The numerator of first fraction \(x^{2}-9\) is a difference of squares and can be factored to \((x-3)(x+3)\). The denominator in the second fraction \(x^{2}+x-12\) has the roots \(x=-4, x=3\), which means it can be factored into \((x+4)(x-3)\). Substituting these into the original expression, we obtain \(\frac{(x-3)(x+3)}{x^{2}} \cdot \frac{x(x-3)}{(x+4)(x-3)}\).

Now multiply straight across. We multiply the numerators \( (x-3)(x+3) \) and \( x(x-3)\), and multiply the denominators \(x^{2}\) and \( (x+4)(x-3)\) to get \(\frac{(x-3)^2 \cdot x \cdot (x+3)}{x^{2} \cdot (x+4) \cdot (x-3)}\).

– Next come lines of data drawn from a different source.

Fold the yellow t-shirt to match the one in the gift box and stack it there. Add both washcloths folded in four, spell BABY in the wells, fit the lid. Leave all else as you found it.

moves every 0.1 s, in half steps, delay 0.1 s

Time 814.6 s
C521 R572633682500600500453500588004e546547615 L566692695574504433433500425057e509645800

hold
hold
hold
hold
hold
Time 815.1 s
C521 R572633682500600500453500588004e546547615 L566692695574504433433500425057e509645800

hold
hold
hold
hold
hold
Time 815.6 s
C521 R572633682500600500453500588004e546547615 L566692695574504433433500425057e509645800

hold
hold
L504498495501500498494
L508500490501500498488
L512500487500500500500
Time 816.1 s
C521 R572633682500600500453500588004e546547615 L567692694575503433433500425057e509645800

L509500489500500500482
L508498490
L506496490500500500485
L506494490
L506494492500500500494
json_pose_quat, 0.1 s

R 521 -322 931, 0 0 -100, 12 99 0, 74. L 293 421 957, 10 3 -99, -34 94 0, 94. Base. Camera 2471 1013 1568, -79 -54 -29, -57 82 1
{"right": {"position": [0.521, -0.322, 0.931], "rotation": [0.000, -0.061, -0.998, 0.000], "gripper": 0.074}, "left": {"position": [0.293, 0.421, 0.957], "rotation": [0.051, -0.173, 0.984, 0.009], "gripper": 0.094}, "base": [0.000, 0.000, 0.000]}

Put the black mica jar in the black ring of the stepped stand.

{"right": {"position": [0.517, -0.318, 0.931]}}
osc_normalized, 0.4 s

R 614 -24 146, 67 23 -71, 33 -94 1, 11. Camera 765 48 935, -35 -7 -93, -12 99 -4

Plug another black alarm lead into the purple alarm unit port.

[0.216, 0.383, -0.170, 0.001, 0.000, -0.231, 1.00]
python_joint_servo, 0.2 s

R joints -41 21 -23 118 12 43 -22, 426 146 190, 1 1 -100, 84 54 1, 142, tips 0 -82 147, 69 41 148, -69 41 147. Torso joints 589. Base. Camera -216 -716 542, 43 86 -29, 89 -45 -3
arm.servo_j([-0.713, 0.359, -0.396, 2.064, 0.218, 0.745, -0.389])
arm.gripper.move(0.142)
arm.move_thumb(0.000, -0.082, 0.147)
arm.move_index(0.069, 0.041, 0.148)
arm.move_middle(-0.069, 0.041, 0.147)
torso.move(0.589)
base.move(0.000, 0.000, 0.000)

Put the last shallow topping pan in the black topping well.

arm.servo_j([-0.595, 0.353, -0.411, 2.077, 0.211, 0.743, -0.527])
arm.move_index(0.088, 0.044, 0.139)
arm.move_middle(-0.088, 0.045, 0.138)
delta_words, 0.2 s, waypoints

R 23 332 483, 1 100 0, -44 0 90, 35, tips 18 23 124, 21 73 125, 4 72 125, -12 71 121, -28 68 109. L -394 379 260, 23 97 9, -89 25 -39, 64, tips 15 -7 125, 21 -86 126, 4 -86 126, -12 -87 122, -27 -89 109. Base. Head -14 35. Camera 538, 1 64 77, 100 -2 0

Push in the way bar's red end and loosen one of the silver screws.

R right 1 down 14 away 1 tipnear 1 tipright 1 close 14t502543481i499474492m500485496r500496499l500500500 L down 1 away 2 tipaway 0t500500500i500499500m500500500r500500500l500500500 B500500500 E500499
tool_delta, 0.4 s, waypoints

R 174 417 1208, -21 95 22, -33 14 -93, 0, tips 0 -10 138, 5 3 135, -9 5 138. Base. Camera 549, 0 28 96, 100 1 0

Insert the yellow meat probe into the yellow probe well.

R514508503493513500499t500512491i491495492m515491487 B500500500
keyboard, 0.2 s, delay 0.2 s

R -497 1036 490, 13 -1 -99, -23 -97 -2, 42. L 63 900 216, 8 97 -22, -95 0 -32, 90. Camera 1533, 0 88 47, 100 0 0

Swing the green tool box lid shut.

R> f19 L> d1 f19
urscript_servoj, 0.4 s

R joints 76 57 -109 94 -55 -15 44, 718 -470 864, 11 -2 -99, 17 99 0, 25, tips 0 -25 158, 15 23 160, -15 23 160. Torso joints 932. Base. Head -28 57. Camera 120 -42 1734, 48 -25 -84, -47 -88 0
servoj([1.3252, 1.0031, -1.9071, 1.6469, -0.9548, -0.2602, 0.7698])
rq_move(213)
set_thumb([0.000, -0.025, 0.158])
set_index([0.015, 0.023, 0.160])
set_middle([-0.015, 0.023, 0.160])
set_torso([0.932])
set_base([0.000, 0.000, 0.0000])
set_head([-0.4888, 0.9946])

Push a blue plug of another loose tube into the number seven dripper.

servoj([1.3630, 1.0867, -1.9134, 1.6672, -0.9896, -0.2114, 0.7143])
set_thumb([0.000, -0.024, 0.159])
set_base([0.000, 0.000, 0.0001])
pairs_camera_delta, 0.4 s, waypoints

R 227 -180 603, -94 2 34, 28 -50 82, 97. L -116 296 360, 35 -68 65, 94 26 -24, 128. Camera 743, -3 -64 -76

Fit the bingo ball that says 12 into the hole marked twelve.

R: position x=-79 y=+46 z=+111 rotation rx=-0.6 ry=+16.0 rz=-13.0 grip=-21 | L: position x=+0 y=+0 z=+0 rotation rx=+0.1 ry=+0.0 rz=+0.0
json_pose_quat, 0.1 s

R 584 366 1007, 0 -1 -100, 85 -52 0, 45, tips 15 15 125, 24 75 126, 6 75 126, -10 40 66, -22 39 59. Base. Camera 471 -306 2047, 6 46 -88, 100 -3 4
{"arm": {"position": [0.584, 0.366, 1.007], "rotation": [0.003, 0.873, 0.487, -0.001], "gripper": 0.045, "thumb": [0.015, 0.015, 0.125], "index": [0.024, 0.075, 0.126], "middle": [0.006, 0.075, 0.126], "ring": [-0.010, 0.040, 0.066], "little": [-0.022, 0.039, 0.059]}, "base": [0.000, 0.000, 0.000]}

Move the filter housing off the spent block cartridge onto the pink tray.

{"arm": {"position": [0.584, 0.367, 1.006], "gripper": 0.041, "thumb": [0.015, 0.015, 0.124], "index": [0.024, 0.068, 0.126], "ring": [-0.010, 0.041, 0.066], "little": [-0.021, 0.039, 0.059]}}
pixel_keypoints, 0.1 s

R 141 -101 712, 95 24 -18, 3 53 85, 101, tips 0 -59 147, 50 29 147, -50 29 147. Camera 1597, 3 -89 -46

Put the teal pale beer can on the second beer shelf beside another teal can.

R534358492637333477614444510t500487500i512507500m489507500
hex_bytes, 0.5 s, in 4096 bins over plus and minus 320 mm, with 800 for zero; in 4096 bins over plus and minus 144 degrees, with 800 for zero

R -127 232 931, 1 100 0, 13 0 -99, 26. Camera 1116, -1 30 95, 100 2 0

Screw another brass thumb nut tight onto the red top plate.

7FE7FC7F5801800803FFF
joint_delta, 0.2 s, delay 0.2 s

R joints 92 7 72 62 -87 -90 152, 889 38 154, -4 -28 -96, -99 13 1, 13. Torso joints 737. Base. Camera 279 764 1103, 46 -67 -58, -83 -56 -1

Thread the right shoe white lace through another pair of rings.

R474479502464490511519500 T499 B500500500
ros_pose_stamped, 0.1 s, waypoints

Now cancel out common factors from the numerator and the denominator. \((x-3)\) is common in the numerator and denominator and can be cancelled leaving \(\frac{x \cdot (x+3)}{x^{2} \cdot (x+4)}\).

Finally, simplify by cancelling out the common factor \(x\) in the numerator and denominator, resulting in the simplest form of the expression: \(\frac{x+3}{x \cdot (x+4)}\).